Быстро запихнув в вагон 2‑го класса прислугу, проследовали чуть не в конец платформы, где нашли нужный вагон.
Поплакав, как положено при расставании, потому что — всяко может быть, Ирина Аркадьевна, вытирая слёзы, долго махала вслед уходящему поезду.
— Пусть развеется мальчик, — взяв под руку мужа, направилась к вокзалу.
Мать Ольгу провожать не пошла, простившись с ней дома.
Соседями по купе у молодых путешественников оказались священник с попадьёй.
До самого сна, не тратя драгоценное время на разговоры, они упивались чаем, который поставлял им запыхавшийся проводник.
Затем, до утра, лишив соседей по купе сна, занимались обратным процессом.
Днём они угомонились, и принялись развлекать соседей мощным храпом.
Да-а, поездочка.., — зевая, выбрался из вагона Аким, помогая выйти даме.
Проводник услужливо вынес их вещи.
По пустынной платформе затерянного на просторах гиперборейской страны уездного городишки мёл снег, и отдавала честь замёрзшая статуя жандармского нижнего чина.
— Вольно, вольно братец, — задумчиво кивнул жандарму Рубанов, оглядываясь по сторонам, но нигде не наблюдая соломенной головы кучера Ефима.
В отдалении, напротив начавшего движение вагона 2‑го класса, кучковались сливки рубановского дома: Аполлон с хмурой супругой, Марфа и, за грудой вещей — безногий солдат на тележке.
Петербургский состав ушёл, открыв вид на запасные пути с засыпанной снегом насыпью, выполняющим роль шлагбаума толстенным бревном, и раздолбанным товарным вагоном.
Петуха с курами, как и рубановского конюха, на этот раз не было.
— Ну что ж! — в растерянности хлопнул в ладони и потёр их Аким. — Эта?!.
— Финита ля комедия, — подсказала Ольга.
— Не-а, — по–деревенски помотал головой: «Дум спиро спэро», — глядя в расширенные от удивления глаза, перевёл: «Пока дышу, надеюсь». — Павловское военное училище, мадемуазель, это вам не фунт изюму, — призывно махнул рукой жандарму, и когда тот подбежал и вытянулся, поинтересовался: — Братец, на чём до Рубановки можно добраться?
— Да, вашвысбродь, за зданием станции Микита на санях завсегда стоит… и Онуфрий, наверное…
— Ну, так тащи их сюда, служивый, — распорядился Аким.
Не прошло и пяти минут, как нижний чин привёл двух мужиков в тулупах и валенках.
— Всё. Договорился, вашвысбродь. Рысью до Рубановки домчат.
— Дока–а–а-тим. Моргнуть не успеете-е, — обрадовались заработку мужички.

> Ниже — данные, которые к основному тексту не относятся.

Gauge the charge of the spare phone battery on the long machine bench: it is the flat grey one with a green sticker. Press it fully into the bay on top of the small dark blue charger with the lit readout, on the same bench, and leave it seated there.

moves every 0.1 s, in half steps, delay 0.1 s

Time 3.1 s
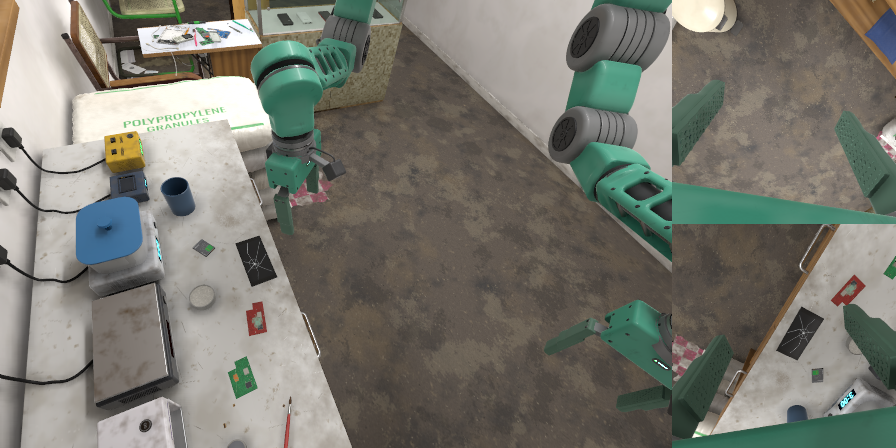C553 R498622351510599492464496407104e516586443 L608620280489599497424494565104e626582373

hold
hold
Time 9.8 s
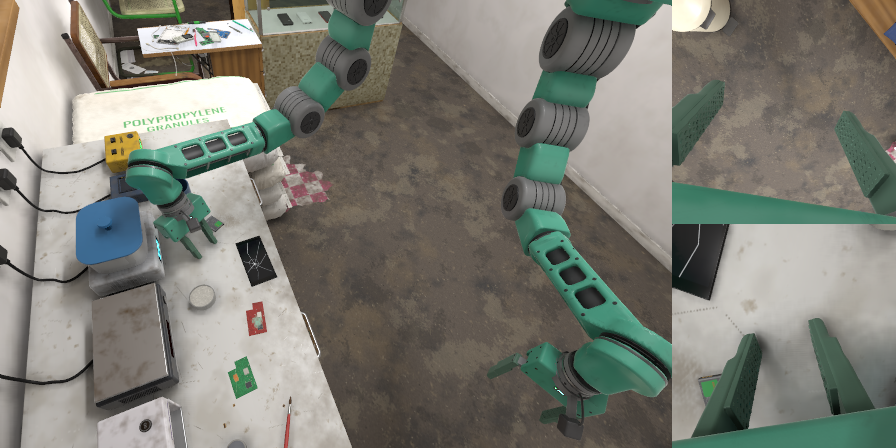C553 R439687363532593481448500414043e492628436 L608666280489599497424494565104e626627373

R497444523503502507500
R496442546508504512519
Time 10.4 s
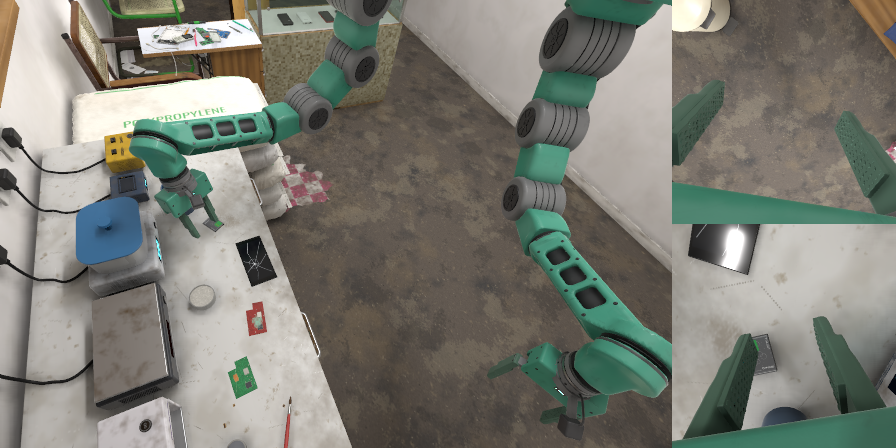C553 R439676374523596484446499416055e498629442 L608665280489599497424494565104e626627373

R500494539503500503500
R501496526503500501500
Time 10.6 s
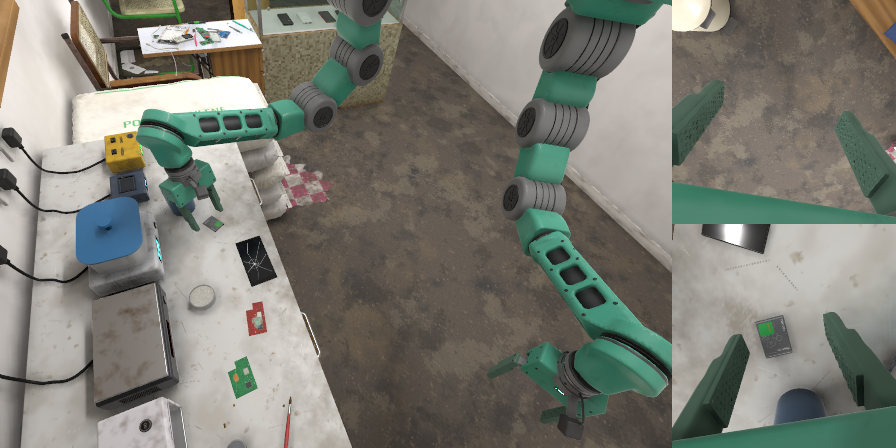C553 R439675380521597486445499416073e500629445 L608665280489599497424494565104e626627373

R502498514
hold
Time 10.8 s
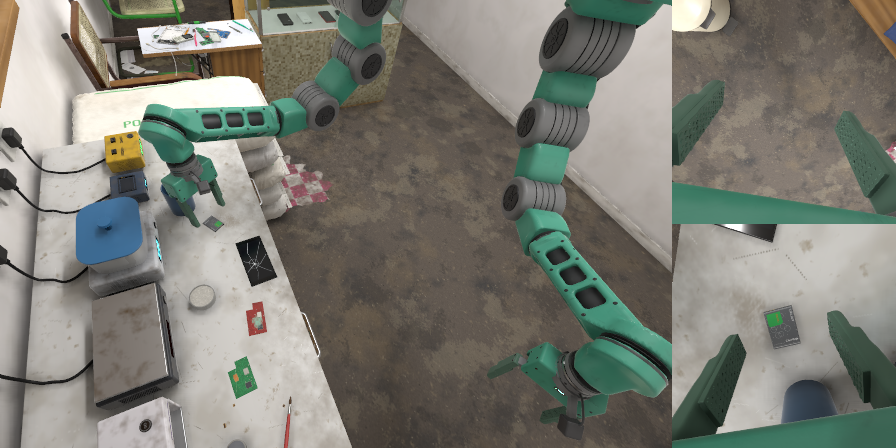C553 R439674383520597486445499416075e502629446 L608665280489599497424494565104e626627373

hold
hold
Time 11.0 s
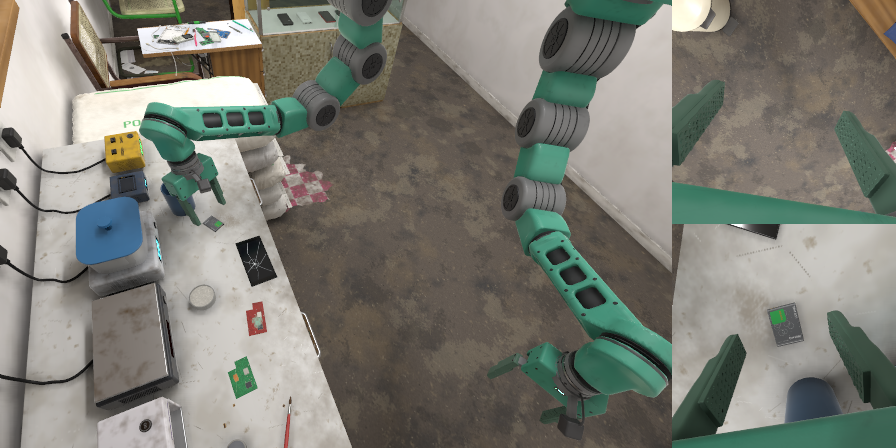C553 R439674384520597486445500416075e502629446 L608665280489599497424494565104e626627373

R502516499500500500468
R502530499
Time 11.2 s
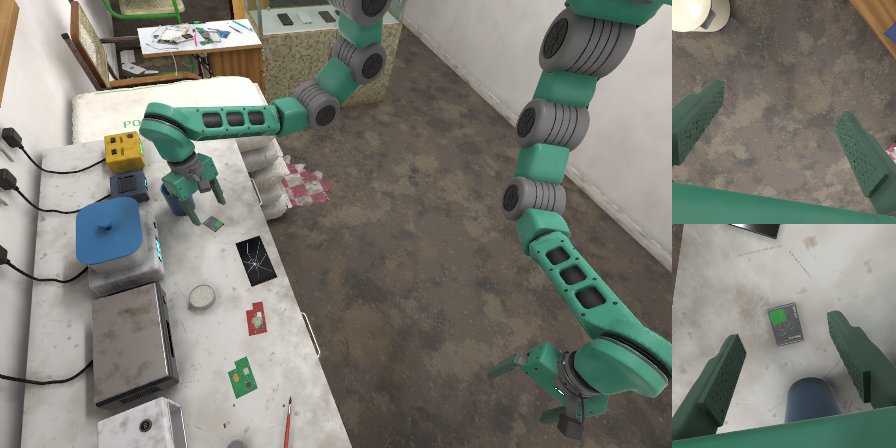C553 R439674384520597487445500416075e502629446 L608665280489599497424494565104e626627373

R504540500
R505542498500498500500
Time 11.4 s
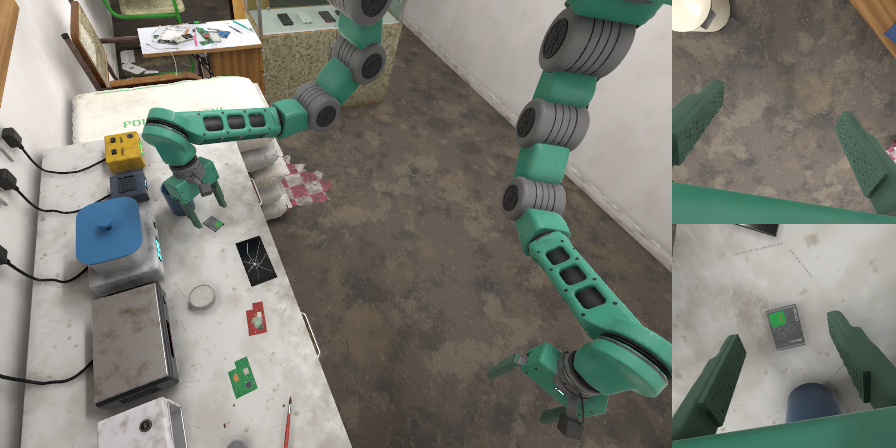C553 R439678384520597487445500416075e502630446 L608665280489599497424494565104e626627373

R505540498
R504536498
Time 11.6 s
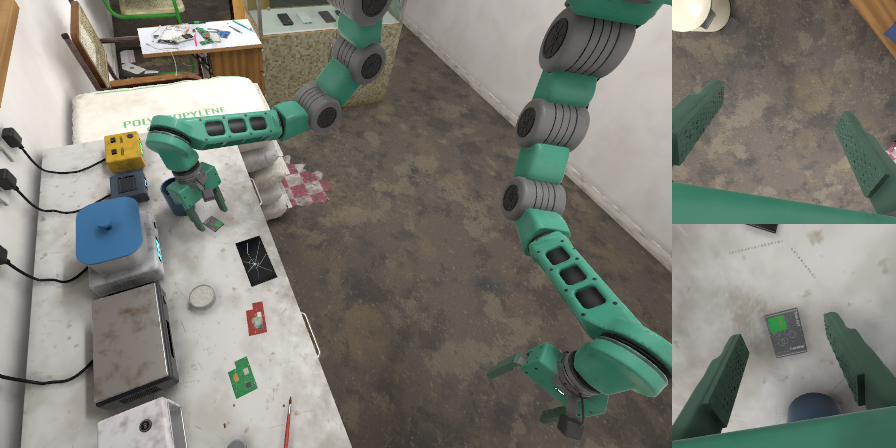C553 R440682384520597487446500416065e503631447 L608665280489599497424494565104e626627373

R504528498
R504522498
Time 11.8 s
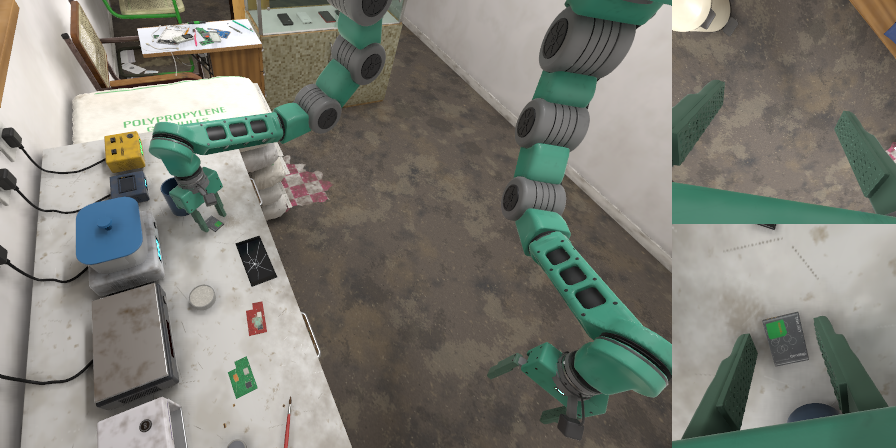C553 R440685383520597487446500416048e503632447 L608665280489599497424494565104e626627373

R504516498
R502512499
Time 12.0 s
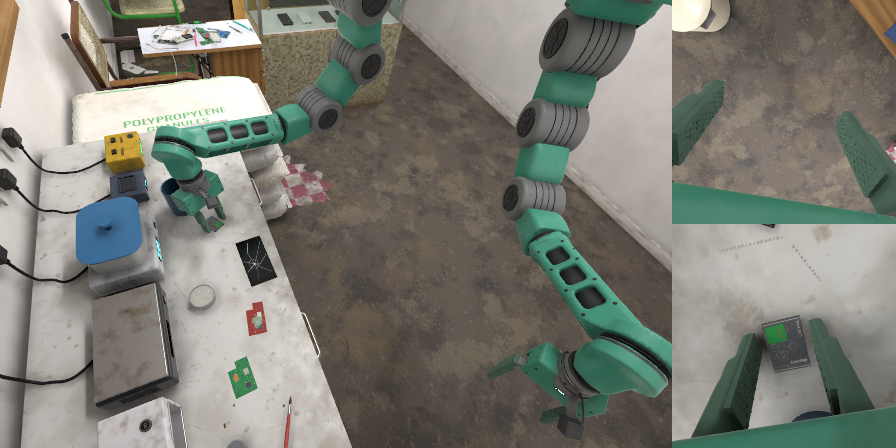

У Онуфрия сани на вид казались больше и крепче, туда возчики погрузили вещи, безногого солдата, а остальной народ залез сам.
Аким с Ольгой разместились на облезлой, «ведмежей», по словам Микиты, шкуре.
— Явно, собачья, — подёргав жёлтый мех, пришёл к выводу Аким. — А поп с попадьёй, наверное, опять чай дуют, — неожиданно вспомнил соседей по купе.